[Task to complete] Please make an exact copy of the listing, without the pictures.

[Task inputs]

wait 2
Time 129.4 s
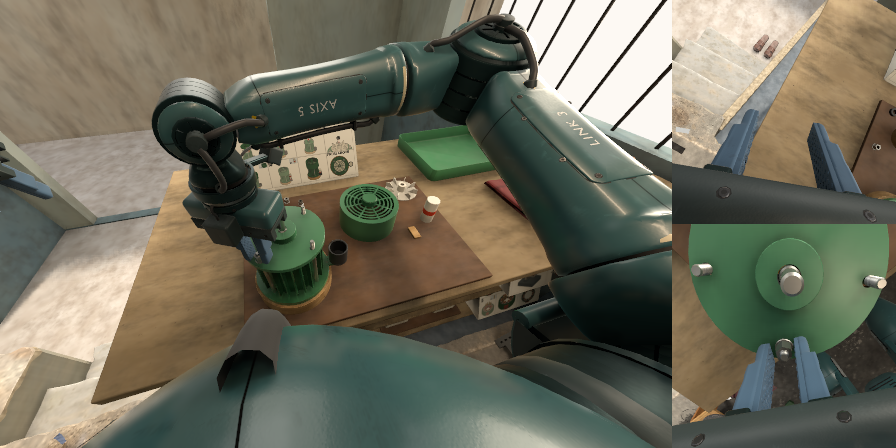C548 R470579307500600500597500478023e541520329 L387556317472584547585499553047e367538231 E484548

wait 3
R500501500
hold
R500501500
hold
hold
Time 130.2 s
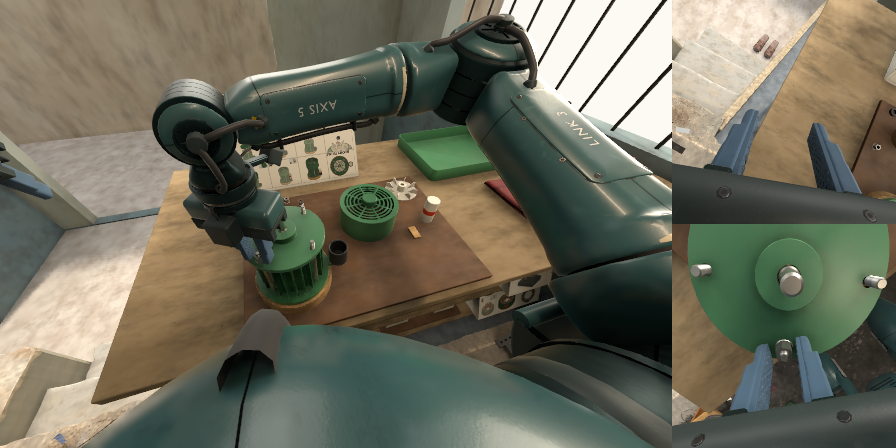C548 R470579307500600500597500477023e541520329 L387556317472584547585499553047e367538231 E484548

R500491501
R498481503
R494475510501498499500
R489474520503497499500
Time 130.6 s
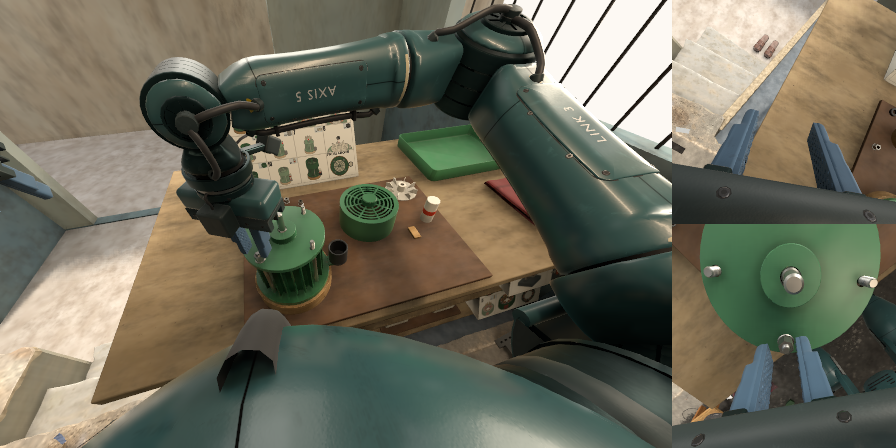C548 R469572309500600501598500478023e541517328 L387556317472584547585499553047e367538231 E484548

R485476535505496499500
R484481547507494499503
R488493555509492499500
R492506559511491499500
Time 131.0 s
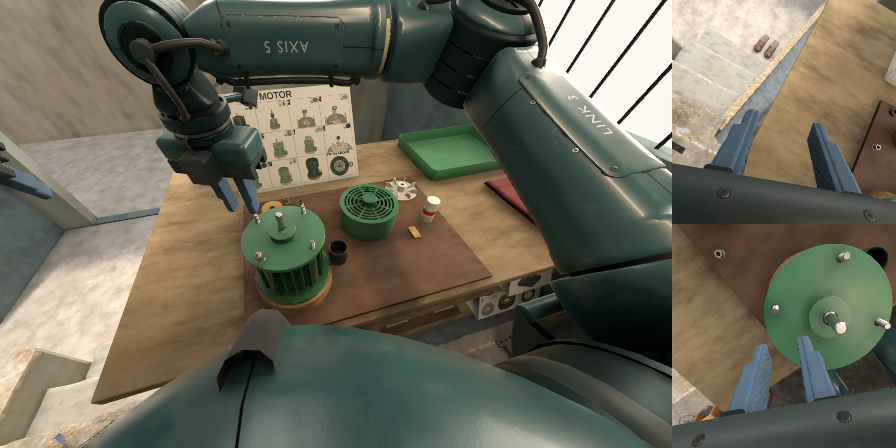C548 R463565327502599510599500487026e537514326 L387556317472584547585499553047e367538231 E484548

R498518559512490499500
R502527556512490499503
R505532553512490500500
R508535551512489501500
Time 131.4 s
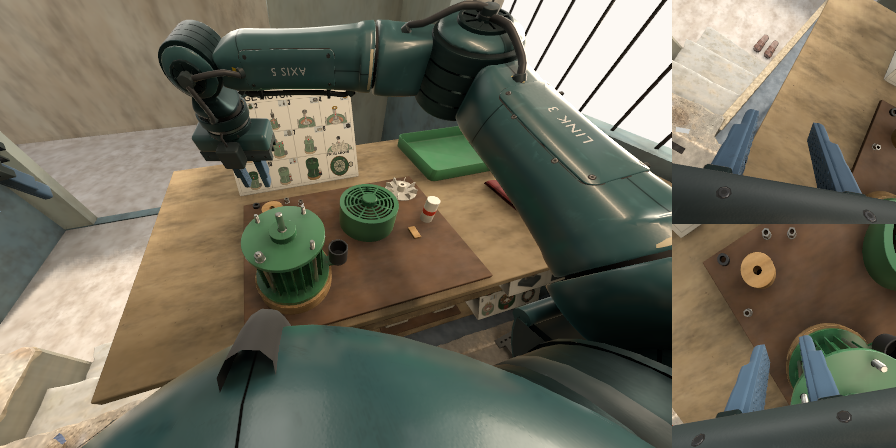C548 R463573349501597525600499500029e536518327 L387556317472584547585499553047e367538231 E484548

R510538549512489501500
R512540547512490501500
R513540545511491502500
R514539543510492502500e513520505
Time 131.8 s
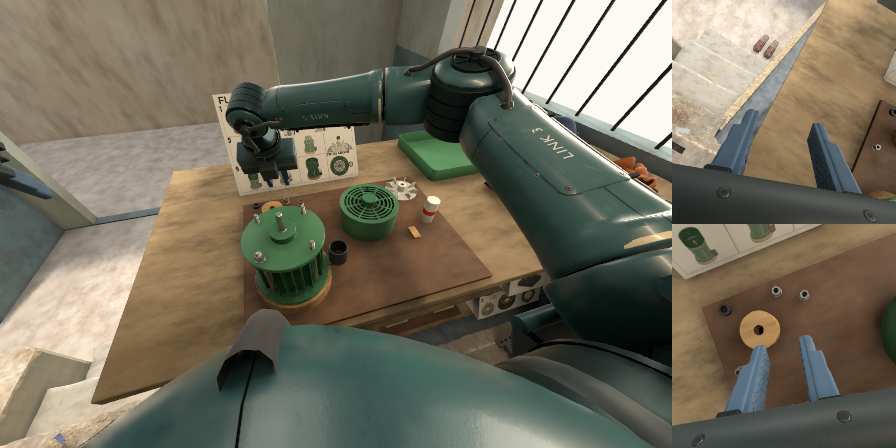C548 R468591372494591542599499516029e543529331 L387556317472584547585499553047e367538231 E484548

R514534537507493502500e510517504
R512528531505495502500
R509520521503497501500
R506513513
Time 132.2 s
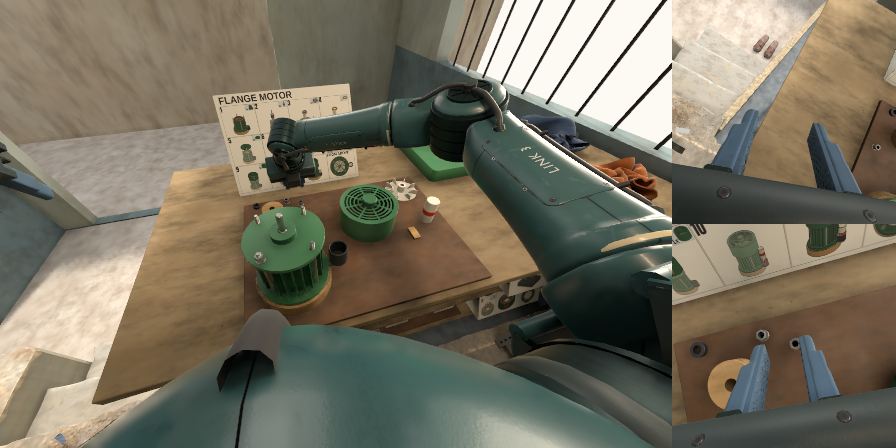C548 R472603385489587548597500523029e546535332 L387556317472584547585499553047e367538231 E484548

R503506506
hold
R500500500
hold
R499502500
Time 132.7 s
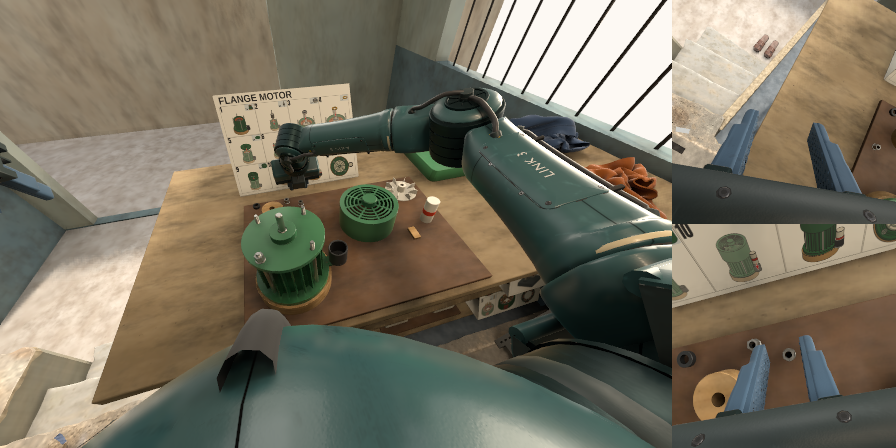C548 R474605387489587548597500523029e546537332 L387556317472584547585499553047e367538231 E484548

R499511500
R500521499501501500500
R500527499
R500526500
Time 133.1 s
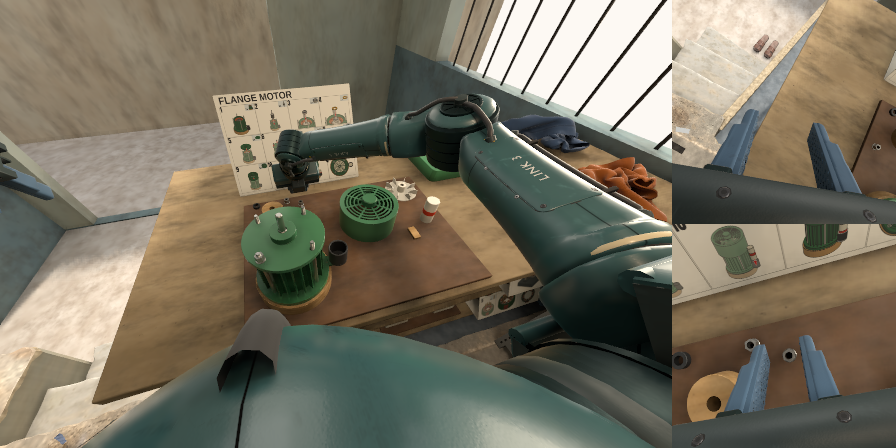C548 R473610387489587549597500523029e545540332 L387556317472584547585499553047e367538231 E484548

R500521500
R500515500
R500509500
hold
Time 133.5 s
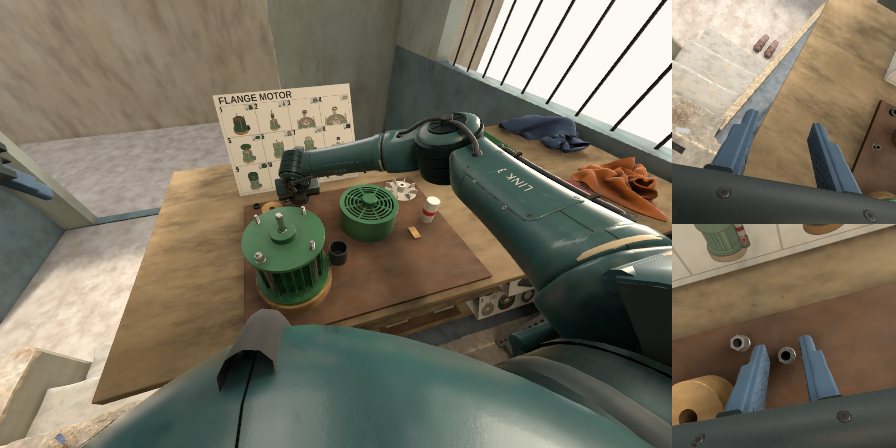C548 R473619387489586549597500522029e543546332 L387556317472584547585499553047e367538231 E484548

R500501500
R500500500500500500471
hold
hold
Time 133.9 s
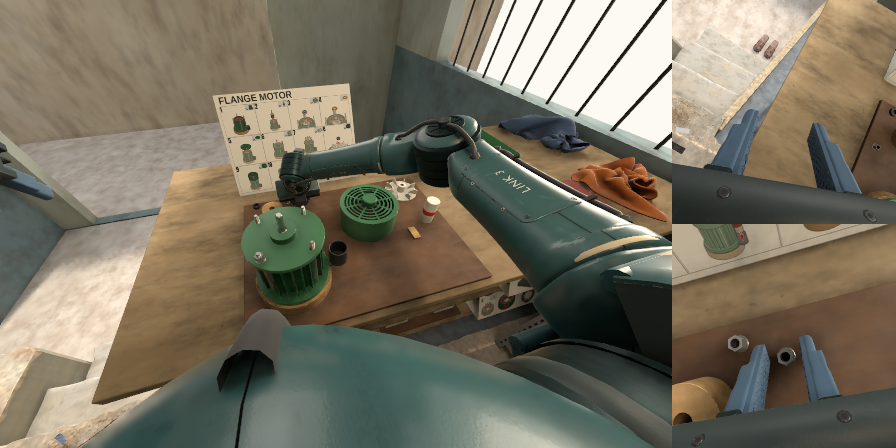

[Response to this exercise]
wait 2
Time 129.4 s
C548 R470579307500600500597500478023e541520329 L387556317472584547585499553047e367538231 E484548

wait 3
R500501500
hold
R500501500
hold
hold
Time 130.2 s
C548 R470579307500600500597500477023e541520329 L387556317472584547585499553047e367538231 E484548

R500491501
R498481503
R494475510501498499500
R489474520503497499500
Time 130.6 s
C548 R469572309500600501598500478023e541517328 L387556317472584547585499553047e367538231 E484548

R485476535505496499500
R484481547507494499503
R488493555509492499500
R492506559511491499500
Time 131.0 s
C548 R463565327502599510599500487026e537514326 L387556317472584547585499553047e367538231 E484548

R498518559512490499500
R502527556512490499503
R505532553512490500500
R508535551512489501500
Time 131.4 s
C548 R463573349501597525600499500029e536518327 L387556317472584547585499553047e367538231 E484548

R510538549512489501500
R512540547512490501500
R513540545511491502500
R514539543510492502500e513520505
Time 131.8 s
C548 R468591372494591542599499516029e543529331 L387556317472584547585499553047e367538231 E484548

R514534537507493502500e510517504
R512528531505495502500
R509520521503497501500
R506513513
Time 132.2 s
C548 R472603385489587548597500523029e546535332 L387556317472584547585499553047e367538231 E484548

R503506506
hold
R500500500
hold
R499502500
Time 132.7 s
C548 R474605387489587548597500523029e546537332 L387556317472584547585499553047e367538231 E484548

R499511500
R500521499501501500500
R500527499
R500526500
Time 133.1 s
C548 R473610387489587549597500523029e545540332 L387556317472584547585499553047e367538231 E484548

R500521500
R500515500
R500509500
hold
Time 133.5 s
C548 R473619387489586549597500522029e543546332 L387556317472584547585499553047e367538231 E484548

R500501500
R500500500500500500471
hold
hold
Time 133.9 s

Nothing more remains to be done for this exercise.